Smokie,
I suspect you've been drawn into this awful web of conspiracy and deceit, I'm just sorry that it's gone this far.
There are some key phrases here that spell out just what a sorry mess we've gotten ourselves into. I'm sorry.
First, there's the reference to a "boneidle blanket ballot (of) blood", this obviously refers to the lastest round of close fought and volatile sham elections in the small South American state of "Amyosthenia". Desperate to hold onto the peasant majority, the incumbent tin pot dictator, Amarettos (known as the Copperalloyed Cageman), has given chickens the vote. Athough popular in wildfowl circles, this hasn't gone down well with the "dimsighted enhypostatises" who normally spend their days indoors weaving heavy duty floormats out of zuniga cablelaid.
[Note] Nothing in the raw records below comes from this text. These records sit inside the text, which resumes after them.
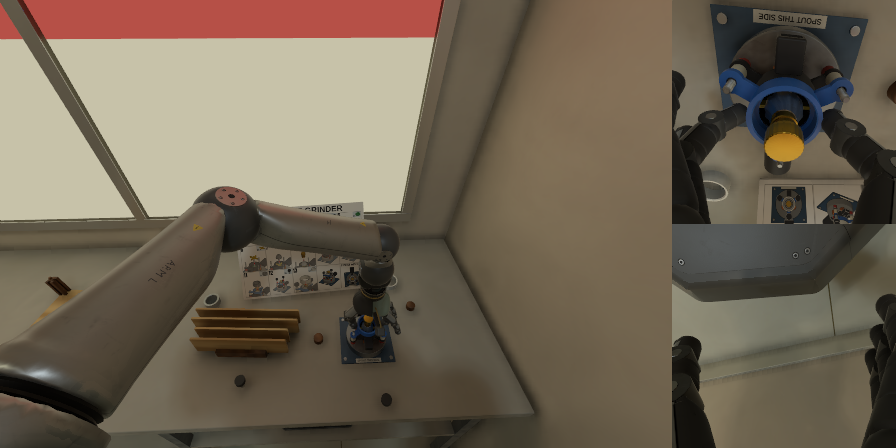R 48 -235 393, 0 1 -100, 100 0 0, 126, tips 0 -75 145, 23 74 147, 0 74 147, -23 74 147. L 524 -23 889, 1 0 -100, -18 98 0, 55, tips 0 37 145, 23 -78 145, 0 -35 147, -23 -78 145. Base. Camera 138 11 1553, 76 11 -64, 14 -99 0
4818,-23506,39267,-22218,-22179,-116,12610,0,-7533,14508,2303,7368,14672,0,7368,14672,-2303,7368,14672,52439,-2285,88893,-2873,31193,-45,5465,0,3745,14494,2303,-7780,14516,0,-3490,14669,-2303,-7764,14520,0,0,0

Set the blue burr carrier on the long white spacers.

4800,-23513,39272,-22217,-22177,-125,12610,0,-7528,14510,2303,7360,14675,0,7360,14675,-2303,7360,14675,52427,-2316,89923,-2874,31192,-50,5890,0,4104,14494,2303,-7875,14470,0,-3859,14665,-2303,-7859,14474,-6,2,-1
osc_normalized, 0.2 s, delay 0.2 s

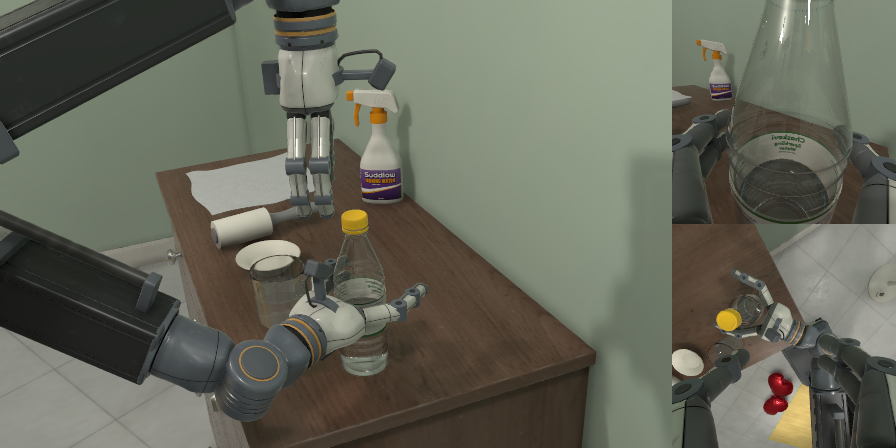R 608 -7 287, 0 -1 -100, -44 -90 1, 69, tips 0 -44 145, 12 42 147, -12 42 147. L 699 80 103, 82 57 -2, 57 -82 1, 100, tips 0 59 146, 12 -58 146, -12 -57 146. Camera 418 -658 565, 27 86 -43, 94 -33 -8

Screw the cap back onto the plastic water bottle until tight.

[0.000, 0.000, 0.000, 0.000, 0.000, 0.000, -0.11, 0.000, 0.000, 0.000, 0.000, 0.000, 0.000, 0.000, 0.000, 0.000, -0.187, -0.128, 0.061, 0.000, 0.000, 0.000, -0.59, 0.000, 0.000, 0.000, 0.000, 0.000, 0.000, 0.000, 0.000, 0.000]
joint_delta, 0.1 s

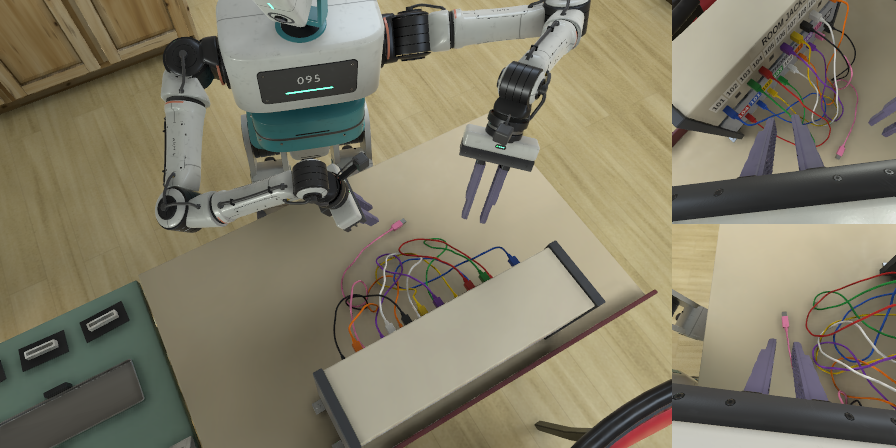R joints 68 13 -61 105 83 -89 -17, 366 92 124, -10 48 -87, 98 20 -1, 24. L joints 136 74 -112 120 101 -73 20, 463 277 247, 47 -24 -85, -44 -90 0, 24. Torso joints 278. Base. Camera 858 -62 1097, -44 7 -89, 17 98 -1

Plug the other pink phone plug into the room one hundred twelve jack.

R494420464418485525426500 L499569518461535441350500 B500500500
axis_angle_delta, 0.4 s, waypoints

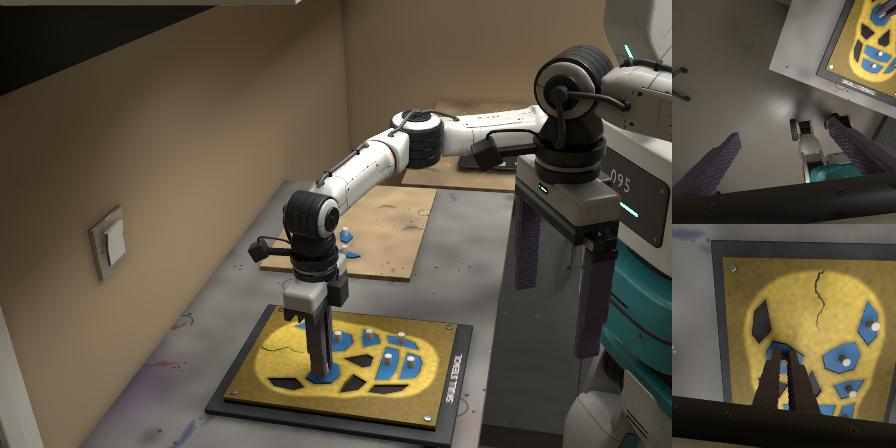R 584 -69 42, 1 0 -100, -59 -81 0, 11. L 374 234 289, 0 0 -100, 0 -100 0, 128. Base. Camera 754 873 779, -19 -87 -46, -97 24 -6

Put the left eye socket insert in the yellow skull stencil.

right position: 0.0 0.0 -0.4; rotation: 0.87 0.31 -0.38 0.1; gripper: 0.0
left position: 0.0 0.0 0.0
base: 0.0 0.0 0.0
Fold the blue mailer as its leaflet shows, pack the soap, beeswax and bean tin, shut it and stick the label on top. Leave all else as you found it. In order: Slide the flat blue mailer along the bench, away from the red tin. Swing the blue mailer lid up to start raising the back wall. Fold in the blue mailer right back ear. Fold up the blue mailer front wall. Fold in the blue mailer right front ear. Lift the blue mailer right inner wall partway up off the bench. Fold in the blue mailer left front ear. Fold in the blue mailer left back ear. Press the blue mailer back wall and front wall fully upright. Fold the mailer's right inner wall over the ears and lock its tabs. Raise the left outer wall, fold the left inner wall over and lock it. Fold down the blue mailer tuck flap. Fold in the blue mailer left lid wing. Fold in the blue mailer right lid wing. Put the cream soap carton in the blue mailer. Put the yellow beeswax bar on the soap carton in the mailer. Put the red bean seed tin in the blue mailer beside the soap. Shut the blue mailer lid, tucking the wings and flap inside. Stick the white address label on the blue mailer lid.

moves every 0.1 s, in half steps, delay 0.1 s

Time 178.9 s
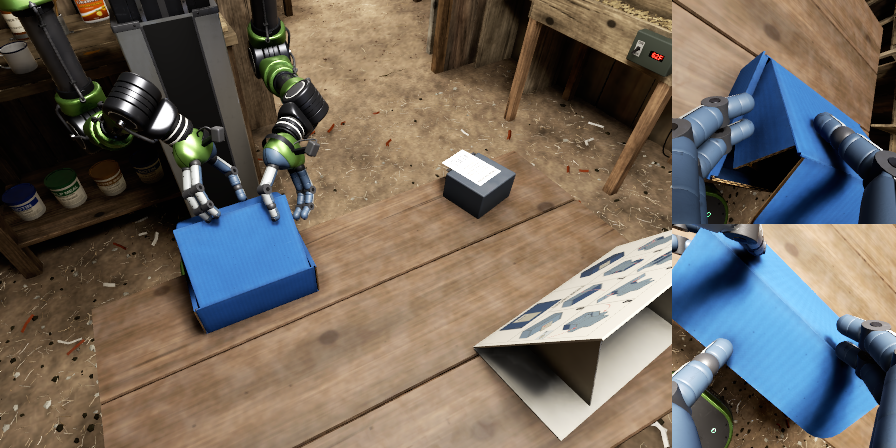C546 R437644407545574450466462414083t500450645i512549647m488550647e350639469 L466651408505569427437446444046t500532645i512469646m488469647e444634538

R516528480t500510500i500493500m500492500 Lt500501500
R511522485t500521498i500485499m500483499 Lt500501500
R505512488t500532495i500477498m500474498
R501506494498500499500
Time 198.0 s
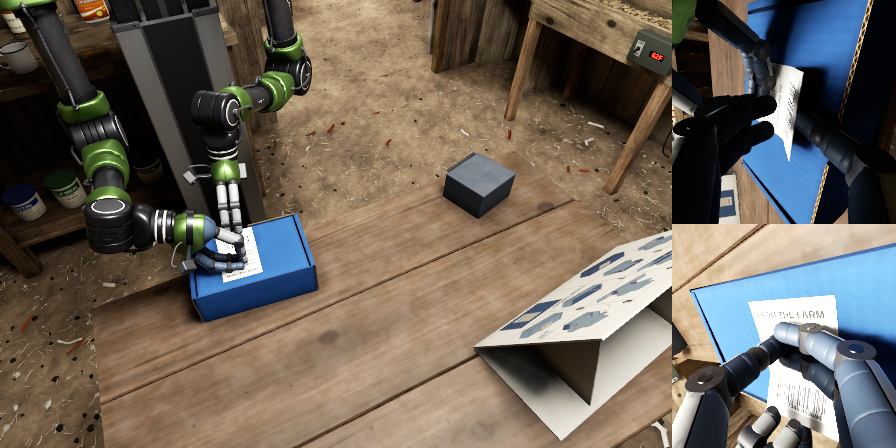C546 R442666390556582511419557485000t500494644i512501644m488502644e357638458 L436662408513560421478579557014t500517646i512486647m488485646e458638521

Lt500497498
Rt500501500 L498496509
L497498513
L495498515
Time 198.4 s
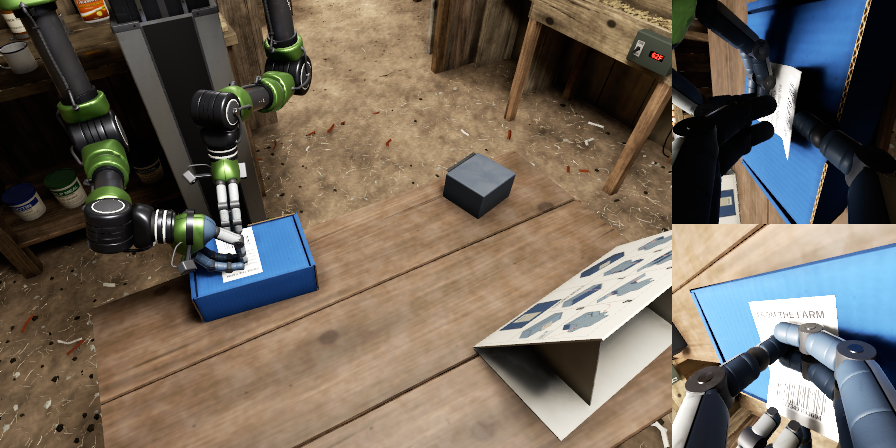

Ugly violence has spilled out on to the street and many giblets litter the pavements. My last communication with Vaporous Wilkins, our man in Amerettos, was so garbled that I suspect that his brainbox has been dispersed right down the centrolinead. To be honest, this is no surprise, as he spent a lot of time recently sucking on the old flossed bailiwicks which I'm told resulted in his conkers being clipped. What surprises me, is that the b*stards have got word of all this.
Don't speak to anyone without checking your belly buttons for felanders. Oh god, what a mess.